In production, when the plastic melt is injected into the mold cavity under high temperature and high pressure and molded under pressure, when the temperature drops, the melt cools and solidifies into a plastic part. The size of the plastic part is smaller than the size of the mold cavity, which is called shrink. The main reasons for shrinkage are as follows.
In plastic manufacturing, the cross-sectional dimensions of different mold gates are different. Large gates help increase cavity pressure, extend gate closing time, and facilitate more melt flow into the cavity, so the density of the plastic parts is also greater, thereby reducing the shrinkage rate, otherwise it will increase the shrinkage rate.
Changes in chemical structure during plastic manufacturing. Some plastics change their chemical structure during the molding process. For example, in thermosetting plastics, the resin molecule changes from a linear structure to a body-like structure.

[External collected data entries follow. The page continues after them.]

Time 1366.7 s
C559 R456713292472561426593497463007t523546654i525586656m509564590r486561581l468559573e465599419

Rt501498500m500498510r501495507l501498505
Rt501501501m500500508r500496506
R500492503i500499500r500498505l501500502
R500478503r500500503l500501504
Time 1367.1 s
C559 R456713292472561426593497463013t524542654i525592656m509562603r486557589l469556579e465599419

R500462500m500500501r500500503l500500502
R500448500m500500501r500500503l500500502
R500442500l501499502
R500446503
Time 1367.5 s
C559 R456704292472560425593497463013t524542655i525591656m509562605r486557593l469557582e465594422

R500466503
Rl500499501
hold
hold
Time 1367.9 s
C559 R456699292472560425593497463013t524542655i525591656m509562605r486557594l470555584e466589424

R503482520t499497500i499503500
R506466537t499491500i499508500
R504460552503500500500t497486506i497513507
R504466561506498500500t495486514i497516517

The volume of the body-like structure is greater than that of the linear structure, so its total volume shrinks and shrinks.
Thin-walled plastic parts with uniform wall thickness cool faster in the mold cavity, and the shrinkage rate tends to be the smallest after demolding. The longer the time for a thick plastic part with the same wall thickness to cool in the cavity, the greater the shrinkage after demolding. If the thickness of plastic parts is different, there will be a certain degree of shrinkage after demolding. In the case of such a sudden change in wall thickness, the shrinkage rate will also undergo a sudden change, resulting in greater internal stress.
Changes in residual stress. When plastic parts are molded, due to the influence of molding pressure and shear force, anisotropy, uneven mixing of additives and mold temperature, there are residual stresses in the molded plastic parts, and the residual stresses will gradually decrease and redistribute, resulting in plastic parts The re-shrinkage is generally called post-shrinkage.